苏楼枝本就没指望许玉璋真的来接自己,看了一眼手里的宝贝花枝,吧唧亲了一口揣到了怀里,嘴里嘟囔道:“还好路上折了个桃花枝,也算是有个武器,要是折了可不好,揣起来揣起来。”
许玉璋不置可否。在确定自己的弓目前看着还好,没有太大损伤后便重新背到了身后,毕竟箭囊里已经没有箭了。
就在苏楼枝终于下定决心磨磨唧唧的往下爬的时候,脚一滑,整个人直接向后仰去,虽然这围栏并不高,摔下去也就是屁股疼一点,但苏楼枝还是下意识捂住了脸,磕到哪都不能磕到脸啊!
许玉璋在看到苏楼枝后仰摔下来的时候,本来并不想管的,但是在看到苏楼枝明明是后仰摔下来手却捂的脸的时候,身体还是比脑子快,下意识向前扶去。
虽然自己常年练弓道手臂力量很足,但也架不住一个比自己还高的少年全身重量向自己倒来,硬是后退了好几步才止住脚步。
许玉璋扶着少年略显瘦弱的手臂,心中默默腹诽,倒是比想象中的轻,她看苏楼枝身形高挑,没想到藏在衣服下的身体竟然这么瘦弱,他从来吃不饱饭吗?
许玉璋看到面前的小麻雀惊喜的转身,围着自己叽叽喳喳的说着感谢自己的话,心里有些奇怪,明明只是扶住了他而已,又不是什么大事。
“美人你好厉害,怎么练的,手很有劲嘛!”
“美人我就知道你会接住我的!”
“我当时已经做好摔死的准备了,还好有美人你在~”
“刚才要是掉下来我可就疼死了~”
“不会死。

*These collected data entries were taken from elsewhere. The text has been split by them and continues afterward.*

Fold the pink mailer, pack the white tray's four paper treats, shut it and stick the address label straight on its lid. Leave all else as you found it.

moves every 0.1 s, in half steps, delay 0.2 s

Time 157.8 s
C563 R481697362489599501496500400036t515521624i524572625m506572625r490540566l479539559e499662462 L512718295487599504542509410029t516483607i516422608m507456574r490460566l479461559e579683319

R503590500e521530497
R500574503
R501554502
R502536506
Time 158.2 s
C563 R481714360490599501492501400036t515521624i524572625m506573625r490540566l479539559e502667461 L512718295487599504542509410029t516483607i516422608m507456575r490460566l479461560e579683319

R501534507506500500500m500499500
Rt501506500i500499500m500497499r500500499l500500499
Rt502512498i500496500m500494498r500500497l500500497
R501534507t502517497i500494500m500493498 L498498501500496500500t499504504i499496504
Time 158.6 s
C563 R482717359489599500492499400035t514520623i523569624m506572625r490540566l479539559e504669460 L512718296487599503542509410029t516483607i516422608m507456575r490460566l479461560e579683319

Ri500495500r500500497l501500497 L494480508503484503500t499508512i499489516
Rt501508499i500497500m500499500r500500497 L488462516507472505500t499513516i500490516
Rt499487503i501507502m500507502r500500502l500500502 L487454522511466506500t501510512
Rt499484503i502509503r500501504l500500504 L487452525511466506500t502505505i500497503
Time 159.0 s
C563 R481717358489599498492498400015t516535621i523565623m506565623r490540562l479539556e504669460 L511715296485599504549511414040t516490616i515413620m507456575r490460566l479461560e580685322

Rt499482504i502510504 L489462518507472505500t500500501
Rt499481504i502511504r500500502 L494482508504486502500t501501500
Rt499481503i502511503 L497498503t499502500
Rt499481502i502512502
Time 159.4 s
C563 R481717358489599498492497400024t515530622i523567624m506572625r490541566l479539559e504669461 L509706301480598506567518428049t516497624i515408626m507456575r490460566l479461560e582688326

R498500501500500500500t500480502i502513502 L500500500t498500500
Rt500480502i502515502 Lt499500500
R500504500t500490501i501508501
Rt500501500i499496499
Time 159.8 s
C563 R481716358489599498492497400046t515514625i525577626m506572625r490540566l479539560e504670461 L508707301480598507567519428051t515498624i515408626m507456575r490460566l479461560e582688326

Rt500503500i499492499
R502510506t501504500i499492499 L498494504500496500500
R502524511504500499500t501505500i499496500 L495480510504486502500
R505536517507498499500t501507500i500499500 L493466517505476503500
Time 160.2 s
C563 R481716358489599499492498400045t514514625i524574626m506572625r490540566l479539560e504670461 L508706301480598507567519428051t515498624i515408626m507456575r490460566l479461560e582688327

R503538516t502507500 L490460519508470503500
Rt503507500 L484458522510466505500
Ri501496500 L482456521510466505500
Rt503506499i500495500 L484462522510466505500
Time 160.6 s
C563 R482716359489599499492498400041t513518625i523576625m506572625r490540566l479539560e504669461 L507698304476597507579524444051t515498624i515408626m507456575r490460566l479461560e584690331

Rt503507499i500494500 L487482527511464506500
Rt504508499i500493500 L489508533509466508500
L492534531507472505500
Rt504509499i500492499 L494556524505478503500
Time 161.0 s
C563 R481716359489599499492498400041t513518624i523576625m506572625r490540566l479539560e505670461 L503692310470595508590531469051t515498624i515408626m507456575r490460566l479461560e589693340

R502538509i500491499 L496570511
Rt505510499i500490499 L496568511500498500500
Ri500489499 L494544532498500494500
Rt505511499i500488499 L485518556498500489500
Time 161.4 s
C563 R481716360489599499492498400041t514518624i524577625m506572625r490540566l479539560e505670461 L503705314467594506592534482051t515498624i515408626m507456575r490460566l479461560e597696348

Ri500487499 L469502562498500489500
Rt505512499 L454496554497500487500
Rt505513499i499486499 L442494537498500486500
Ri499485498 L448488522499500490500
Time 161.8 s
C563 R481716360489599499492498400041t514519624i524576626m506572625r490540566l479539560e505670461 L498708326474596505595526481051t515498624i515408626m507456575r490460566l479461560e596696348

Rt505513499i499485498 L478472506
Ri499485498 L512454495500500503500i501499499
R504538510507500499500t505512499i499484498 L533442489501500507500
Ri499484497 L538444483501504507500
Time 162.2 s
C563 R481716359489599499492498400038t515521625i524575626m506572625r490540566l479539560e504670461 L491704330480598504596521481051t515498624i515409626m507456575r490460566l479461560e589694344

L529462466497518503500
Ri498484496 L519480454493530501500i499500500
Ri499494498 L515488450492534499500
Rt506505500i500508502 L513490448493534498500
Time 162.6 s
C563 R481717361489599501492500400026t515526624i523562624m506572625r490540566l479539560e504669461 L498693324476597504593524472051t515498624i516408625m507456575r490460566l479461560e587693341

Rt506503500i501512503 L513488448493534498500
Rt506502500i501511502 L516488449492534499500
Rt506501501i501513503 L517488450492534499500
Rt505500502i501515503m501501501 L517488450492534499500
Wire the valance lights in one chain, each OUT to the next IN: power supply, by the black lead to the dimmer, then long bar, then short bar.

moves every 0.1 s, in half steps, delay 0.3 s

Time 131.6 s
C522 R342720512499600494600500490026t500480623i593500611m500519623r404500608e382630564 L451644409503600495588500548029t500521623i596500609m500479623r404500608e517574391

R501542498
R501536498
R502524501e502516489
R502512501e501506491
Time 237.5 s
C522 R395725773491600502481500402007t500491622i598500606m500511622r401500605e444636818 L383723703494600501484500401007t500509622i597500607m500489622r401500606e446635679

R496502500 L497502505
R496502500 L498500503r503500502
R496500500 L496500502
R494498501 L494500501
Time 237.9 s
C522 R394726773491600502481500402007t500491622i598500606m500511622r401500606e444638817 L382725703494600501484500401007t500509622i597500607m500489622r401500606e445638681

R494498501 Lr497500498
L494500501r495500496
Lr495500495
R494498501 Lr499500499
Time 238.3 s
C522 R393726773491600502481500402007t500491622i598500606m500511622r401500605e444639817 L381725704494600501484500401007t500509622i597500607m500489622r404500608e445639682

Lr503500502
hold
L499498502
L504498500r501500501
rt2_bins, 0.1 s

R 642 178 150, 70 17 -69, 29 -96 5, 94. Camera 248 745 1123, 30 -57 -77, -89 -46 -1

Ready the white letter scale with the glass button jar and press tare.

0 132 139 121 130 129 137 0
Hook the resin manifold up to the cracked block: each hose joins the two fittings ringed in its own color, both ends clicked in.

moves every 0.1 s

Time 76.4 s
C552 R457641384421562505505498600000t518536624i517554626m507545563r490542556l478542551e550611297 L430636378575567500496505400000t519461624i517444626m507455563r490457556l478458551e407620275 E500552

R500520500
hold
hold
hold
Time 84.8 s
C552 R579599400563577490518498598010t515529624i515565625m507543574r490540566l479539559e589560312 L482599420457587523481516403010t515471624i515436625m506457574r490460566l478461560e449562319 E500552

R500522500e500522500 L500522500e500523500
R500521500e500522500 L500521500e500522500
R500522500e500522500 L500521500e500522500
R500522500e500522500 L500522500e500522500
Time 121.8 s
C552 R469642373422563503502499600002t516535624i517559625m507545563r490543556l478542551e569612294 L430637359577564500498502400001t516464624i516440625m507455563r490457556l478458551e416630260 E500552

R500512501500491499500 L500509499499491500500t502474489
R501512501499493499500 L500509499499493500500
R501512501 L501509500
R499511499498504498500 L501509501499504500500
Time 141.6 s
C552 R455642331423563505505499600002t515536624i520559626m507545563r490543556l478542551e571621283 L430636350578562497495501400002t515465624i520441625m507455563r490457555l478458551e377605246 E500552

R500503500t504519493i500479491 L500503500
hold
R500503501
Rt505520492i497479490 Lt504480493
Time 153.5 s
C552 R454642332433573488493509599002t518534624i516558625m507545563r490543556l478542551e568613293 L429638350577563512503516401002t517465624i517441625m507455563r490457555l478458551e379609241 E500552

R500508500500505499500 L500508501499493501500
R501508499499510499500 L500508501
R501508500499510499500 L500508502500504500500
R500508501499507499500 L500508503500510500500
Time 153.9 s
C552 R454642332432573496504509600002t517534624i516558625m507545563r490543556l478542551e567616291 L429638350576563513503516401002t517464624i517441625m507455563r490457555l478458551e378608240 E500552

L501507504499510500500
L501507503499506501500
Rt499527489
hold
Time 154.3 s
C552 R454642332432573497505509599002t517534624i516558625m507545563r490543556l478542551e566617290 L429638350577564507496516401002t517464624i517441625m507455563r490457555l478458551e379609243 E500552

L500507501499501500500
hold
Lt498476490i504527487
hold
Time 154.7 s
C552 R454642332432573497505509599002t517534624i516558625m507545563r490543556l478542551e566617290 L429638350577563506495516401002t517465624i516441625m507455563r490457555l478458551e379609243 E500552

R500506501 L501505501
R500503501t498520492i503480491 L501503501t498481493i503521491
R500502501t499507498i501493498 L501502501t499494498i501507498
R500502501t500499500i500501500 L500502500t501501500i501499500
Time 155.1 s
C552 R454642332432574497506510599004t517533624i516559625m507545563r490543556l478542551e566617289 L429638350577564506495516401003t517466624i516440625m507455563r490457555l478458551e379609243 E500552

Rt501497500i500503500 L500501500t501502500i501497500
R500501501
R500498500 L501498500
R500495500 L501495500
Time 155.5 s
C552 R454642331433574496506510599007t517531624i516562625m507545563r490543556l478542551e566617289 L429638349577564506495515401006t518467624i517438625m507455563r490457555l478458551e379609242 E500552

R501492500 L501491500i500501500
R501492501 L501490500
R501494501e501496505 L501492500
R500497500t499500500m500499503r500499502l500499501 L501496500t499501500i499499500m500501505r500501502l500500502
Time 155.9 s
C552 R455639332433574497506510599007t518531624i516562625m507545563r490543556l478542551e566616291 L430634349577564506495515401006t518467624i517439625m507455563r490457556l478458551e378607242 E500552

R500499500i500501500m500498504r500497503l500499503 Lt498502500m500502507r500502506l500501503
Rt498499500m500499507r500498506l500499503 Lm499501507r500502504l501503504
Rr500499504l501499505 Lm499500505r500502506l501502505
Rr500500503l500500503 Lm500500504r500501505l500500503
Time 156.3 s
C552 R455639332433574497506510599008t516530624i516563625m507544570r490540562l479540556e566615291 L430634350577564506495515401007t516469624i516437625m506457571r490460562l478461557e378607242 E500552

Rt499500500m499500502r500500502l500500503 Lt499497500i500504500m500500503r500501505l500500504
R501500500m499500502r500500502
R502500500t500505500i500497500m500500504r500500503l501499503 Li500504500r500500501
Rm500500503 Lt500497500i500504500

”许玉璋一本正经的说。
“……”
“不会摔死。”许玉璋思考了一会又补充道:“也不会疼死。”
“……”
苏楼枝干巴巴的嗯了一声,面色复杂的看着许玉璋,心里又默默想到人家姑娘长这么大可能平时也没人和她说话,等等,她不是说过自己有一个师父吗,随口道:
“我记得你说过你有一个师父,你平时都不和你师父说话吗?”
“师父说不了话。”
“……抱歉。”
“我接受。”
“……”苏楼枝已经不想再纠结许玉璋说话的问题了,他仿佛看淡一切般抹了一把脸,调整好心情说了声:“走吧。”便重新牵起许玉璋的手向石桥尽头走去。
许玉璋看着苏楼枝重新牵起自己的手并未多想,只是疑惑为什么每次小麻雀和自己说完话后都一副生无可恋的表情。
随着两人的脚步离开石桥,整座石桥轰然倒塌,巨大的声响裹挟着大量烟尘直冲两人面门,苏楼枝下意识挡在许玉璋面前,但是奇异的是石桥废墟消失了,他突然出现,又突然消失,了无踪迹。
当两人重新转过身看去,原本空无一物的镜湖上又凭空出现一道巨大的水镜,水镜阔三千丈,上接垂云之端,下抵镜湖之水。